Execution of the CPU algorithm of vector addition
 

After 2 iterations:

 

And so on...

GPU's execution of the vector addition algorithm

Recall that a grid has B blocks with T (T ≤ 1024) threads per block:

#include <stdio.h>
#include <unistd.h>

__global__ void hello( )
{
  printf("gridDim.x=%d, blockIdx.x=#%d, 
          blockDim.x=%d, threadIdx.x=#%d -> ID=%d\n", 
	  gridDim.x, blockIdx.x, blockDim.x, threadIdx.x,
          blockIdx.x*blockDim.x+threadIdx.x);  
}

int main()
{
   hello<<< B, T >>>( );

   printf("I am the CPU: Hello World ! \n");
   cudaDeviceSynchronize();
} 

Each thread can compute its unique ID using blockIdx.x*blockDim.x+threadIdx.x.

How to set the parameters B (# thread blocks) and T (# threads/block) ?

Suppose we must add 2 vectors (= arrays) of size N:

  Suppose we add arrays of size N:

    x[0] x[1] x[2]   ... ... ... ... ... ... ... ... ... x[N-1] 
     +    +    +                              +   +   +    +
    y[0] y[1] y[2]   ... ... ... ... ... ... ... ... ... y[N-1] 













  

 

How to set the parameters B (# thread blocks) and T (# threads/block) ?

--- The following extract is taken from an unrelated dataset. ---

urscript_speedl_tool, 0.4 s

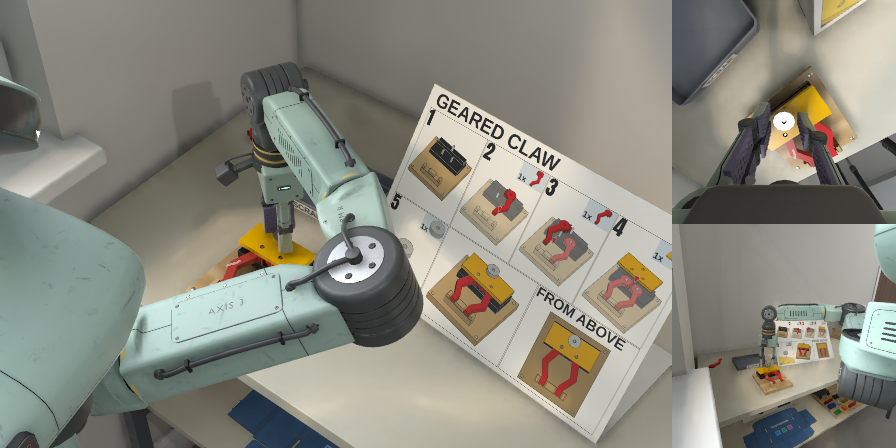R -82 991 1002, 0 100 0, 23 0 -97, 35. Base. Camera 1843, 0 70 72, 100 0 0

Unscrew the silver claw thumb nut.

We create N threads and use thread i to compute x[i] + y[i]:

  Suppose we add arrays of size N:

    x[0] x[1] x[2]   ... ... x[i]... ... ... ... ... ... x[N-1] 
     +    +    +              +               +   +   +    +
    y[0] y[1] y[2]   ... ... y[i]... ... ... ... ... ... y[N-1] 
                               ^
			       |
			   thread i
   <--------------------------------------------------------->
                         N threads
 



    Problem:   what if  N > 1024  ?? 



  

Important restriction:   1 block can have at most 1024 threads

How to set the parameters B (# thread blocks) and T (# threads/block) ?

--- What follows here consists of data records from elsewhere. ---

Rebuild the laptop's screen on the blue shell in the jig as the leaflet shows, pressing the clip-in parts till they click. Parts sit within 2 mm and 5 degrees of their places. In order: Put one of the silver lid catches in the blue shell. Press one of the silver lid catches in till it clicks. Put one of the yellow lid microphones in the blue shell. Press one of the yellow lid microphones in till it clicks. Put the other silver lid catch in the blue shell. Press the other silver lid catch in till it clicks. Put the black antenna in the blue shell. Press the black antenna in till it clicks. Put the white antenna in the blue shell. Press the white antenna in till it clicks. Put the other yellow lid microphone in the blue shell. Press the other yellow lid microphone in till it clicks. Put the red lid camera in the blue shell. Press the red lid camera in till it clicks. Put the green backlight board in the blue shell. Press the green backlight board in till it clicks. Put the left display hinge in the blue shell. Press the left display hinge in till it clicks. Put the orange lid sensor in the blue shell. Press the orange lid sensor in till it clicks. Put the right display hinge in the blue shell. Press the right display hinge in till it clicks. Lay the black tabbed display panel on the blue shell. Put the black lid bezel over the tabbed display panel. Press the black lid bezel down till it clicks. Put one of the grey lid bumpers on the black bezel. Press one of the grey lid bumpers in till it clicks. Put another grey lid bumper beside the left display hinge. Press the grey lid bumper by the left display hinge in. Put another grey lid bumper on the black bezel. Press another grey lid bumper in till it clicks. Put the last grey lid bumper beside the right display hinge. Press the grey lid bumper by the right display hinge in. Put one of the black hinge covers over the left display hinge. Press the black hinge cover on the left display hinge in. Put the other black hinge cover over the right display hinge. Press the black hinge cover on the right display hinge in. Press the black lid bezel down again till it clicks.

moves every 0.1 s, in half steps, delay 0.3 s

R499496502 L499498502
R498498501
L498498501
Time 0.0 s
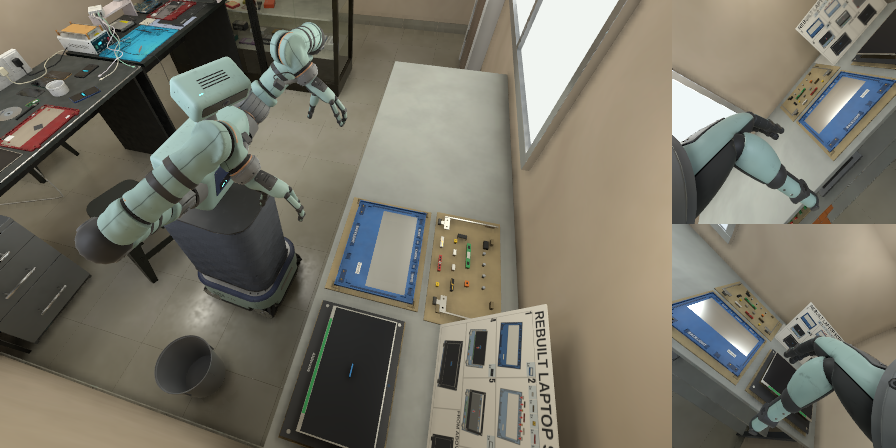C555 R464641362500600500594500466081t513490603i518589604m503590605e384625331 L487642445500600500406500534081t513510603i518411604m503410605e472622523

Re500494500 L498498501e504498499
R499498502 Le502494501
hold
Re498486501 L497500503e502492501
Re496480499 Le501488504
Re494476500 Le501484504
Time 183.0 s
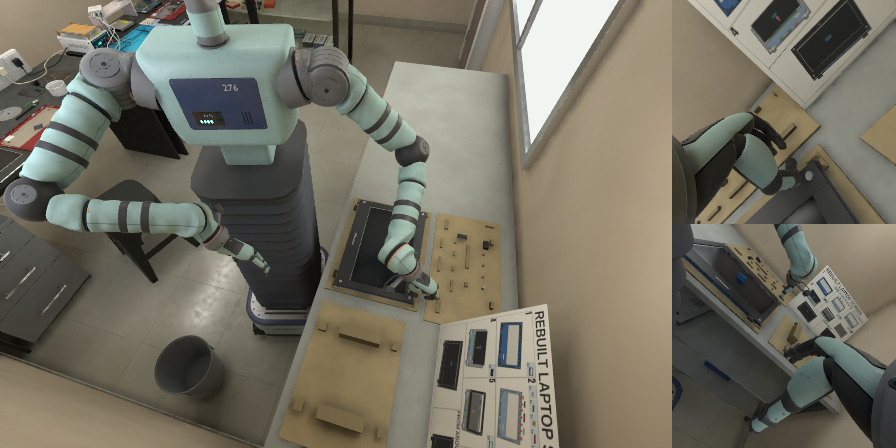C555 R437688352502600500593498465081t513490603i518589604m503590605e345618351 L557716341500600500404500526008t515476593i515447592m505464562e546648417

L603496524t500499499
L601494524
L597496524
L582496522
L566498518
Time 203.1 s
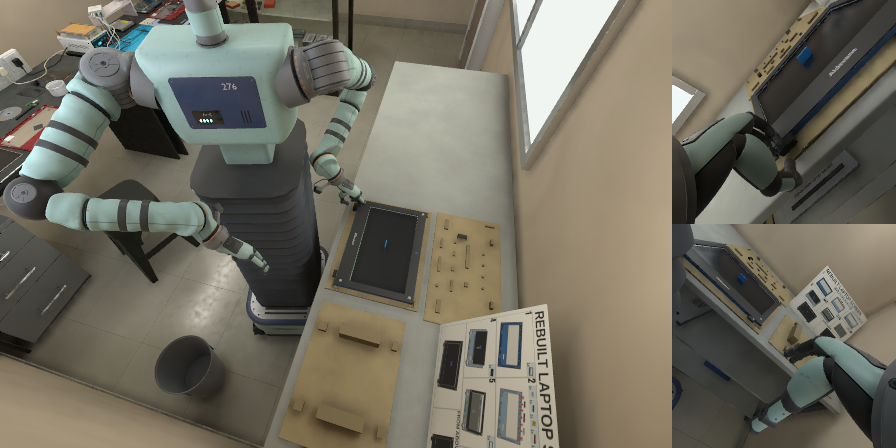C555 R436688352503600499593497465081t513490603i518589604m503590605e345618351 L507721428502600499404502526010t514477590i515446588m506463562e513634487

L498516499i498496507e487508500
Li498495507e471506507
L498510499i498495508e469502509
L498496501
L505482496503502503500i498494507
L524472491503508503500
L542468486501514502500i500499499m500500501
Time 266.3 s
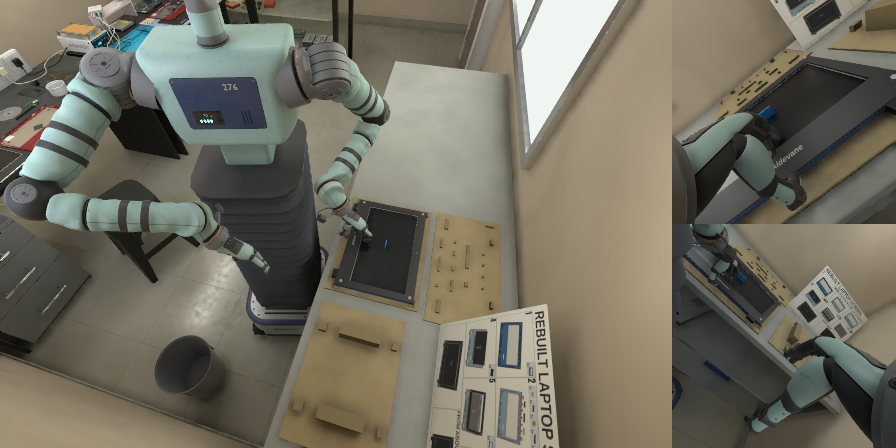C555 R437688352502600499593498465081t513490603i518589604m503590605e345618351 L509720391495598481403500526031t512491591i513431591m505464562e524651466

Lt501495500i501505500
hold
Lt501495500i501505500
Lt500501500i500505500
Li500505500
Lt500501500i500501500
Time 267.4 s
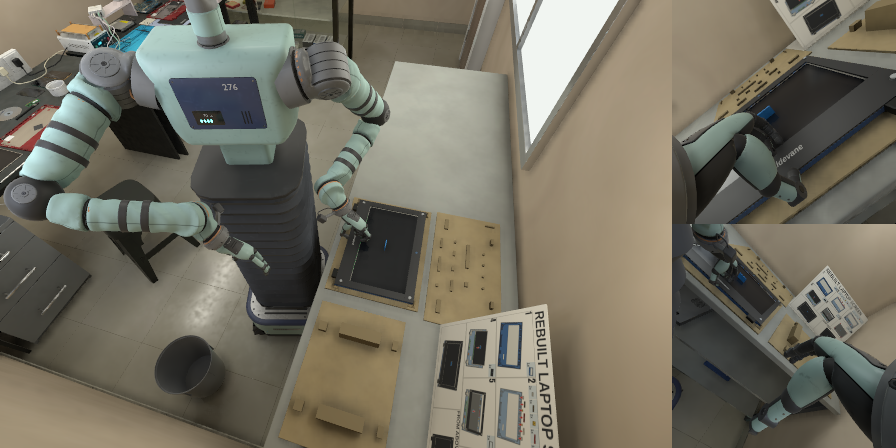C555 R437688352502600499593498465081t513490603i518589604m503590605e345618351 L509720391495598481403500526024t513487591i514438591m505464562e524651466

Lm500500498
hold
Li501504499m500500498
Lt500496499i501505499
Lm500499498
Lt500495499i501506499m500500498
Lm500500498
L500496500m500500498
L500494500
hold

To create an N threads, we divide the N threads up into blocks of T threads with: T ≤ 1024:

  Suppose we add arrays of size N:

    x[0] x[1] x[2]   ... ... x[i]... ... ... ... ... ... x[N-1] 
     +    +    +              +               +   +   +    +
    y[0] y[1] y[2]   ... ... y[i]... ... ... ... ... ... y[N-1] 

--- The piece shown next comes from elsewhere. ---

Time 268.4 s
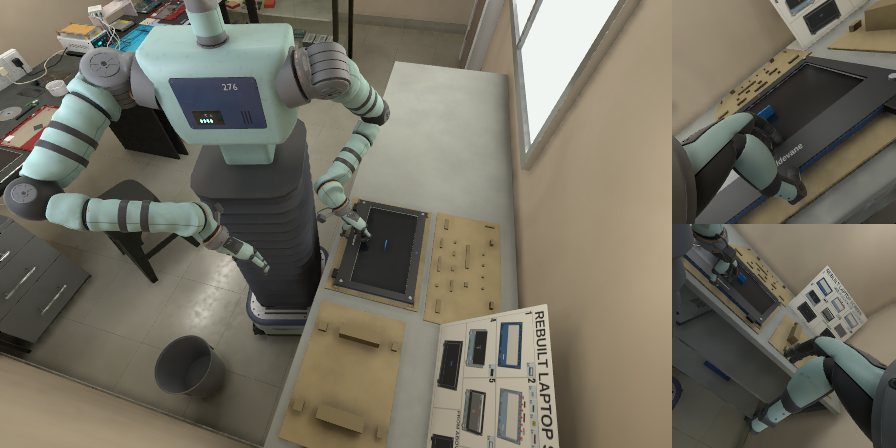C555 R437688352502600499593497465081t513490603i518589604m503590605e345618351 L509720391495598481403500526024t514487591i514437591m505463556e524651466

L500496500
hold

    <----------------> <--------------> ....... <-------------->
         T threads         T threads                T threads   (T < 1024)
         (1 block)         (1 block)       ...      (1 block)

    <--------------------------------------------------------->
                         N threads 






  

We can choose the value of T, as long as: T ≤ 1024    (T can affect performance !)

How to set the parameters B (# thread blocks) and T (# threads/block) ?

The # block in the grid is equal to ⌈N/T⌉

  Suppose we add arrays of size N:

    x[0] x[1] x[2]   ... ... x[i]... ... ... ... ... ... x[N-1] 
     +    +    +              +               +   +   +    +
    y[0] y[1] y[2]   ... ... y[i]... ... ... ... ... ... y[N-1] 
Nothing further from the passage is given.